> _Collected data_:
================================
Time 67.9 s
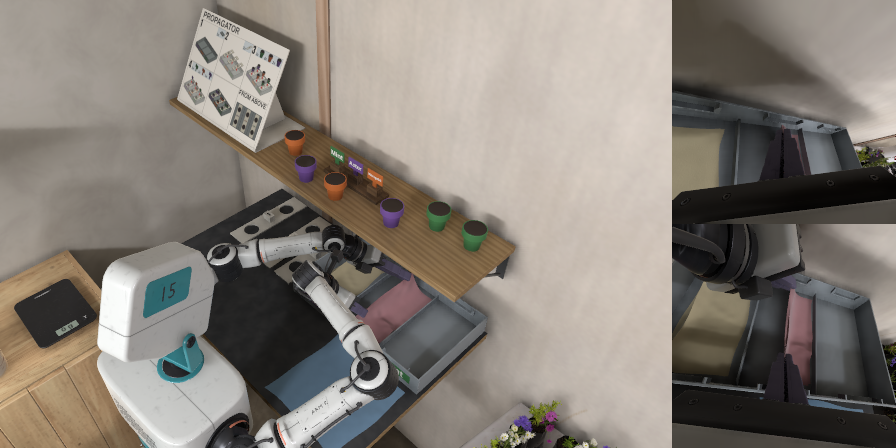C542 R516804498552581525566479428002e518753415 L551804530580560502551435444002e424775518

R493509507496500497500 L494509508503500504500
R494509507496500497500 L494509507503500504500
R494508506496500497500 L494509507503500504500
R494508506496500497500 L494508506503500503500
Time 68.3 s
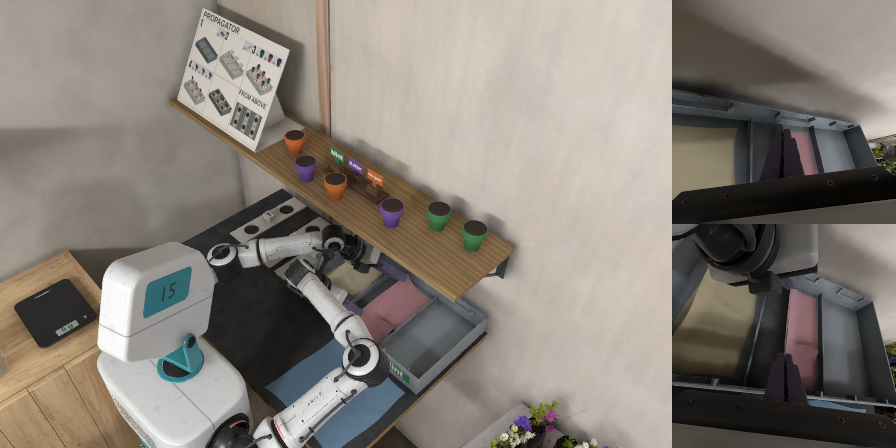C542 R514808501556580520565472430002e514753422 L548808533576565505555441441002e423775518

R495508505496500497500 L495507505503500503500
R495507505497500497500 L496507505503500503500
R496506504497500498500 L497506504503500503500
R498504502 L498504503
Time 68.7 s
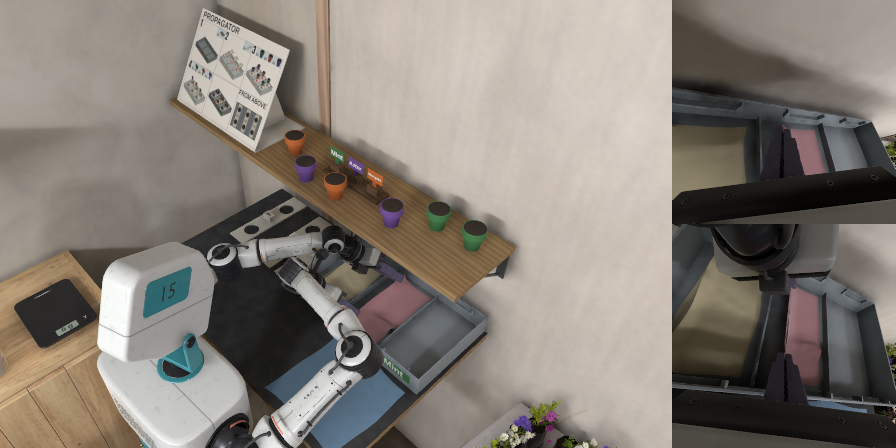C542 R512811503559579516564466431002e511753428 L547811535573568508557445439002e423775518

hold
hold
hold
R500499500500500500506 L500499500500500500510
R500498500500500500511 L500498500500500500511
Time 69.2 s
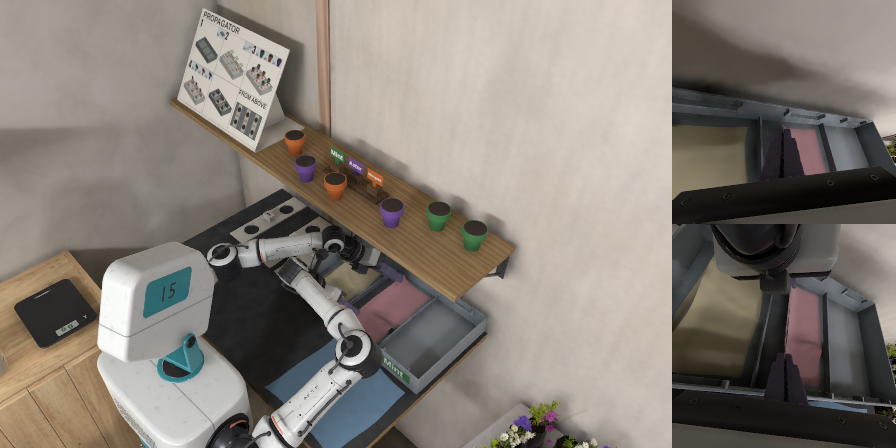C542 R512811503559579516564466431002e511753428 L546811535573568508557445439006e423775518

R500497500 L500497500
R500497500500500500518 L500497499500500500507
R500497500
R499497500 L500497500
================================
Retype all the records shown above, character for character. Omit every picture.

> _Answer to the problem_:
Time 67.9 s
C542 R516804498552581525566479428002e518753415 L551804530580560502551435444002e424775518

R493509507496500497500 L494509508503500504500
R494509507496500497500 L494509507503500504500
R494508506496500497500 L494509507503500504500
R494508506496500497500 L494508506503500503500
Time 68.3 s
C542 R514808501556580520565472430002e514753422 L548808533576565505555441441002e423775518

R495508505496500497500 L495507505503500503500
R495507505497500497500 L496507505503500503500
R496506504497500498500 L497506504503500503500
R498504502 L498504503
Time 68.7 s
C542 R512811503559579516564466431002e511753428 L547811535573568508557445439002e423775518

hold
hold
hold
R500499500500500500506 L500499500500500500510
R500498500500500500511 L500498500500500500511
Time 69.2 s
C542 R512811503559579516564466431002e511753428 L546811535573568508557445439006e423775518

R500497500 L500497500
R500497500500500500518 L500497499500500500507
R500497500
R499497500 L500497500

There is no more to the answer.